Dez Livros que Estragaram o Mundo (1.º capítulo)

Publié par Hugo Neves le

1. O PRÍNCIPE (1513)



«É pois necessário que um príncipe, se quiser
manter o lugar que ocupa, aprenda a ser capaz
de não ser bom.»

Nicolau Maquiavel (1469­‑1527)

É muito provável que o leitor conheça o termo maquiavélico e esteja familiarizado com as respectivas conotações, todas elas negativas. Com efeito, os dicionários dão como sinónimos de maquiavélico termos como desleal, hipócrita, falso, astuto, intriguista, matreiro, desonesto ou traiçoeiro. Ainda não tinha passado um século da sua morte, já Maquiavel conquistara a duvidosa honra de figurar em Ricardo III, de Shakespeare, sob o epíteto de «Maquiavel, o homicida». Quase quinhentos anos depois de ter escrito O Príncipe, o seu texto mais famoso, o nome de Maquiavel continua a evocar sentimentos de crueldade implacável e brutalidade glacial.

A despeito das recentes tentativas de o retratar como um mestre sincero e inofensivo da prudência na governação, opto aqui pela abordagem clássica que viu em Maquiavel um dos mais radicais mestres do mal que o mundo alguma vez conheceu. O Príncipe é um monumento de conselhos perversos destinados a governantes que abandonaram por completo quaisquer escrúpulos morais e religiosos, tendo portanto a ousadia de considerar que o mal – um mal profundo e obscuro, um mal quase impensável – é, as mais das vezes, mais eficaz do que o bem. E é esta, no fundo, a força venenosa de O Príncipe: o facto de, nesta obra, Maquiavel tornar concebível aquilo que era impensável. Quando se consegue aliciar o espírito para a recepção de ideias perniciosas, não tardam a seguir­‑se­‑lhes obras perniciosas.

Nicolau Maquiavel nasceu em Florença a 3 de Maio de 1469; era filho de Bernardo di Niccolò di Buoninsegna e de Bartolomea de’Nelli, sua mulher. É de justiça referir que Maquiavel nasceu num período conturbado, numa altura em que a Itália, ainda longe de ser uma nação unificada, era um saco de gatos de corrupção, intrigas e conflitos entre as cinco principais regiões que a constituíam: Florença, Veneza, Milão, Nápoles e os Estados Pontifícios.

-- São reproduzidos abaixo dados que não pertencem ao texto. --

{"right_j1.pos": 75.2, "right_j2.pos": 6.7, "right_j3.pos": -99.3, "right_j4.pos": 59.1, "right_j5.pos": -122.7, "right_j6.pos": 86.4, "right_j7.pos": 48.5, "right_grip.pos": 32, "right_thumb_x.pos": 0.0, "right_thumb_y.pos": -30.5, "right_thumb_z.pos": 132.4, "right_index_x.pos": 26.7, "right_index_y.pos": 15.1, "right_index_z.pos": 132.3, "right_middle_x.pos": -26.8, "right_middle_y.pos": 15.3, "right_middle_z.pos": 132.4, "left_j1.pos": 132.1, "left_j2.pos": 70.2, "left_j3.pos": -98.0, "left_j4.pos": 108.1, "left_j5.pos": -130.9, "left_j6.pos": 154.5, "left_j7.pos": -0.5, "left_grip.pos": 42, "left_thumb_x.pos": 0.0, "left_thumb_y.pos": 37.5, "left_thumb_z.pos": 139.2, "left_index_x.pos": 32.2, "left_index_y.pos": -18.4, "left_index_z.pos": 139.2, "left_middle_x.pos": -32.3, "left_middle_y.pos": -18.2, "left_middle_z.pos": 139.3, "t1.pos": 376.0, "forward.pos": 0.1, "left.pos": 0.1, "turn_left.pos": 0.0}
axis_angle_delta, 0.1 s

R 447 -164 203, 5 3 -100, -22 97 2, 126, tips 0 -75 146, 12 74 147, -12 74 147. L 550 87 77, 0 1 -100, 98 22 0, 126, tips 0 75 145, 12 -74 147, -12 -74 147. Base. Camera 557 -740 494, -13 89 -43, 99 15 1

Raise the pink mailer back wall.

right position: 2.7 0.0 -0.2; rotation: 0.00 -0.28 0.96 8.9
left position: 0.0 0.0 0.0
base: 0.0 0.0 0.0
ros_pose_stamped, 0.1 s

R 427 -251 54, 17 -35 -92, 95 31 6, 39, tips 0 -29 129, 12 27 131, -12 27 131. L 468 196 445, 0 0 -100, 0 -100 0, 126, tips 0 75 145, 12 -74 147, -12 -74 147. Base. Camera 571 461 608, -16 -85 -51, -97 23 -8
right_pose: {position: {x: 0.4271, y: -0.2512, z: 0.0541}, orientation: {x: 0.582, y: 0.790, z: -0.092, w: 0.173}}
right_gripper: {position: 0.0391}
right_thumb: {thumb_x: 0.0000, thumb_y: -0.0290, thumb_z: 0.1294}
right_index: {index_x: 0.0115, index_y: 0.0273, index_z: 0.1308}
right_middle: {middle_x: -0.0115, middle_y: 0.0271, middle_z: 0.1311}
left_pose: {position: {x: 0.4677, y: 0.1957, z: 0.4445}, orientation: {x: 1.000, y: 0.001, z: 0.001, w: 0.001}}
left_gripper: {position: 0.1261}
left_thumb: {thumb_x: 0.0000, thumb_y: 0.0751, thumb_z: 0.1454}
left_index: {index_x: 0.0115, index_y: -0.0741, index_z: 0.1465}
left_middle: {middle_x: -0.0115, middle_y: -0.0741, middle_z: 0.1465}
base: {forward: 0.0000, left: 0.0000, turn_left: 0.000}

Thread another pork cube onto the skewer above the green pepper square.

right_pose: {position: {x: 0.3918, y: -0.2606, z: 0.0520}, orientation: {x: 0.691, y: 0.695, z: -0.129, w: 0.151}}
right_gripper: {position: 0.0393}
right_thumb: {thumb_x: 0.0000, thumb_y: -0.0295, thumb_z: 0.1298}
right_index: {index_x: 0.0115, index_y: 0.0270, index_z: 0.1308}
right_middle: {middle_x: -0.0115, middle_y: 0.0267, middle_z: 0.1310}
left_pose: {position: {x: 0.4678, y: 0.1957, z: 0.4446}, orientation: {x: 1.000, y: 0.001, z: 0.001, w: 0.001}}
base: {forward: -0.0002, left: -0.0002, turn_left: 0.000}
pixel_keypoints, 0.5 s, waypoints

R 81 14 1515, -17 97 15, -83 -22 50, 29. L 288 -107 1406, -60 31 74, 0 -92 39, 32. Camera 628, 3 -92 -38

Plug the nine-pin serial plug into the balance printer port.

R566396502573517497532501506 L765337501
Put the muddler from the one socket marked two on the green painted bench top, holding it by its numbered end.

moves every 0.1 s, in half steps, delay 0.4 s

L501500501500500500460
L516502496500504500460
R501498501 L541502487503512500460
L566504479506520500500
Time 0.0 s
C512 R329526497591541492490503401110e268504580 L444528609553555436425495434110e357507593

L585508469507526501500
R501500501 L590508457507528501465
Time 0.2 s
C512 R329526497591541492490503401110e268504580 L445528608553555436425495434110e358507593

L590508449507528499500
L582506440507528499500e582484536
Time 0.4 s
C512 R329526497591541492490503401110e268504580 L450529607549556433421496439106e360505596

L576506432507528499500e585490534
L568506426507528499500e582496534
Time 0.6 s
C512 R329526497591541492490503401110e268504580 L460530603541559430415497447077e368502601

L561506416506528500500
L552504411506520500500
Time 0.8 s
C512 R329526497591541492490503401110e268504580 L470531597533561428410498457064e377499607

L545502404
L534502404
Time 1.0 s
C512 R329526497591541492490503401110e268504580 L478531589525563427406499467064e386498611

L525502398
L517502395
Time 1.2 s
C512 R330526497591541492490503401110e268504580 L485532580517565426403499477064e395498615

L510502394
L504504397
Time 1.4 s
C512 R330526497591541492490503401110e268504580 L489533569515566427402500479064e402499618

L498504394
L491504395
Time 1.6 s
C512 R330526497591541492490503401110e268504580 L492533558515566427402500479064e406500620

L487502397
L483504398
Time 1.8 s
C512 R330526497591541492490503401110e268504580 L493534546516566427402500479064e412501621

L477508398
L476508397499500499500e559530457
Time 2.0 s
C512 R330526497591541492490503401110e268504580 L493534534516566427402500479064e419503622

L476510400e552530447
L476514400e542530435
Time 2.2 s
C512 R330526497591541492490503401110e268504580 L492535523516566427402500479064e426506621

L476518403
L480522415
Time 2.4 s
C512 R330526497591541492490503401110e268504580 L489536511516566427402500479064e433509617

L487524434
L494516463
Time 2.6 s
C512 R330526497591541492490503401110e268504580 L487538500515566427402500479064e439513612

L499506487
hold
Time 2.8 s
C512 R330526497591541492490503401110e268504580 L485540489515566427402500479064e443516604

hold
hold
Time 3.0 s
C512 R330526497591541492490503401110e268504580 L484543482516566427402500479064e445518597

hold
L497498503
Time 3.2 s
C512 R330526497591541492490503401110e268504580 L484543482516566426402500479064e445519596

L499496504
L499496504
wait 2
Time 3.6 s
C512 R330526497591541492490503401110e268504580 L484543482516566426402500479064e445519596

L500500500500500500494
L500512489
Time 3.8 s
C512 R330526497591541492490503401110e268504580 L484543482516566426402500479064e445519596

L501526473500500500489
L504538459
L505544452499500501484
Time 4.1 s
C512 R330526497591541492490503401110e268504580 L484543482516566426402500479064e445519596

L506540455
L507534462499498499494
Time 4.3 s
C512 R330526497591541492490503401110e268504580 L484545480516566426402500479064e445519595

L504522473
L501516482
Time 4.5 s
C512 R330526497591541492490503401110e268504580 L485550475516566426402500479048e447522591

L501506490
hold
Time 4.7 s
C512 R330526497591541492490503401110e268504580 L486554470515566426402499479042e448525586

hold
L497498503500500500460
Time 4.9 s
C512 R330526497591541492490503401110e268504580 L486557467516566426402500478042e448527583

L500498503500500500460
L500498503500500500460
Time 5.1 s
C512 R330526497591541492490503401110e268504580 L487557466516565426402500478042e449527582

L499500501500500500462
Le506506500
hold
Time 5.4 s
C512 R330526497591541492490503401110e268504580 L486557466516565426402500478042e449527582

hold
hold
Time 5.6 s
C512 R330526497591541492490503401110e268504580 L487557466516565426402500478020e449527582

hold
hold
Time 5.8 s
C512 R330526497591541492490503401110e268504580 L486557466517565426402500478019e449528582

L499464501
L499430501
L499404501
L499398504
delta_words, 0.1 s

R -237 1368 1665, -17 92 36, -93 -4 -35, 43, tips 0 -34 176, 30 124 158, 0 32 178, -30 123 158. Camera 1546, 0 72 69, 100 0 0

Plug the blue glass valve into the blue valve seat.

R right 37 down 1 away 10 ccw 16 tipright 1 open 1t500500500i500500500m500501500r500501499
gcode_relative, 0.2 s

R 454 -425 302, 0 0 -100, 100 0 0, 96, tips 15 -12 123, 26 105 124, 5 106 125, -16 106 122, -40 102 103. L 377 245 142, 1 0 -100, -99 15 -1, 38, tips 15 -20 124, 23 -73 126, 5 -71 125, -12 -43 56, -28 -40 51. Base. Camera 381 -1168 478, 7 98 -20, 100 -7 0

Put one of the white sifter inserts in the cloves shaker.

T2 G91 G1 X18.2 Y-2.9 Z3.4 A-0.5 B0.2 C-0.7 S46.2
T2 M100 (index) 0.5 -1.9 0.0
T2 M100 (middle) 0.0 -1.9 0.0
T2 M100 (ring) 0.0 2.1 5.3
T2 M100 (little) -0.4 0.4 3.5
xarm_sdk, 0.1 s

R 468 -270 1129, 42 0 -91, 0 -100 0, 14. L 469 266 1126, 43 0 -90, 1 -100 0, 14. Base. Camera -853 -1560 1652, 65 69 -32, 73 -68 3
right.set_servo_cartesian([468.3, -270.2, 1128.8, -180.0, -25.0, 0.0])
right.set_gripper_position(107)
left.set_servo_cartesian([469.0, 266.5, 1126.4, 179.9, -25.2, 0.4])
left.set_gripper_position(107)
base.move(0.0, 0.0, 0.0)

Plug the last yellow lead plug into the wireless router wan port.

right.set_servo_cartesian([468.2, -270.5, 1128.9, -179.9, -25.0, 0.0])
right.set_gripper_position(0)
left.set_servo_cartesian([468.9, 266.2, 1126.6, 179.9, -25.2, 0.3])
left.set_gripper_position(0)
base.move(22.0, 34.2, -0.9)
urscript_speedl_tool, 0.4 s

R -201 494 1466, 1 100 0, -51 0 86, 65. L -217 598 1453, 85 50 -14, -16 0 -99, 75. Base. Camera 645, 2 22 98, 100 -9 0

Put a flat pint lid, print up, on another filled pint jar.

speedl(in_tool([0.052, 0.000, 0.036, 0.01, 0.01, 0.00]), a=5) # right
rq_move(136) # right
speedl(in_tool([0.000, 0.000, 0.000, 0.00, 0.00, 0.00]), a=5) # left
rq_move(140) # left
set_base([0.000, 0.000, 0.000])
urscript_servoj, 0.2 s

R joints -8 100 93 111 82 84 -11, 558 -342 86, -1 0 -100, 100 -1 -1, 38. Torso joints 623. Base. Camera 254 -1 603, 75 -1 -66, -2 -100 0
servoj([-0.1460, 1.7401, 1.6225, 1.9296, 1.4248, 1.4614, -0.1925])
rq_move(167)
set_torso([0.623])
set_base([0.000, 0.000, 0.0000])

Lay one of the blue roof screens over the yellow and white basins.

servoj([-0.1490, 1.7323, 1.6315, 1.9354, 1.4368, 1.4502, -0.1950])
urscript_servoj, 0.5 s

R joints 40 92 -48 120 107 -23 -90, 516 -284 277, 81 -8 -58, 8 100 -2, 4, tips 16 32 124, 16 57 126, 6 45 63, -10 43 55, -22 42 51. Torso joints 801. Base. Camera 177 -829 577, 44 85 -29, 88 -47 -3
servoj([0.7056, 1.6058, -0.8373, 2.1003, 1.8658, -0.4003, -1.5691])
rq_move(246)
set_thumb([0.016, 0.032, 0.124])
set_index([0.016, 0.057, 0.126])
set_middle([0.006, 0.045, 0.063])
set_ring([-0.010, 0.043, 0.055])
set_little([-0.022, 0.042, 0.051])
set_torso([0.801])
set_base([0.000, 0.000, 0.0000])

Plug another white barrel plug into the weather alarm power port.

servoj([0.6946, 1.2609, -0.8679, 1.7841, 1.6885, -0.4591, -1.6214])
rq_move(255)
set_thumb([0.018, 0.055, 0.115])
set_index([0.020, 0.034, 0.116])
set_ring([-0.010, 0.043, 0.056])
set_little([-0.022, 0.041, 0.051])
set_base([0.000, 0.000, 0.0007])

Maquiavel assistiu às mais terríveis expressões de hipocrisia religiosa, nomeadamente aos jogos políticos de cardeais e de papas que mais não eram do que lobos disfarçados com peles de cordeiro, e conheceu em primeira mão a fria crueldade de reis e príncipes. Esteve preso por suspeita de traição e, para lhe arrancarem uma «confissão» dos crimes que cometera, foi sujeito a uma tortura designada por strappado, em que os pulsos do prisioneiro eram amarrados atrás das costas e presos a uma corda suspensa de uma roldana fixa ao tecto; depois, o prisioneiro era içado até ao tecto, ficando pendurado pelos braços, e largado com violência para o chão, movimento que provocava a deslocação das articulações dos braços. E o processo repetia-se várias vezes.

Maquiavel teve contacto directo com o mal. Mas o mesmo aconteceu a muitos outros, em muitos outros locais e períodos da história; não há nem nunca houve escassez de maldade no mundo, como nunca houve escassez de testemunhos da maldade. A especificidade de Maquiavel consiste em ter olhado o mal de frente e lhe ter sorrido – um sorriso do qual resultou O Príncipe.

O Príncipe é um livro chocante, engenhosamente chocante. O objectivo de Maquiavel era provocar uma revolução na alma dos leitores, e as armas desta revolução eram as palavras. O autor afirma ousadamente aquilo que outros apenas se tinham atrevido a sussurrar, e em seguida sussurra aquilo que outros não se tinham sequer atrevido a conceber.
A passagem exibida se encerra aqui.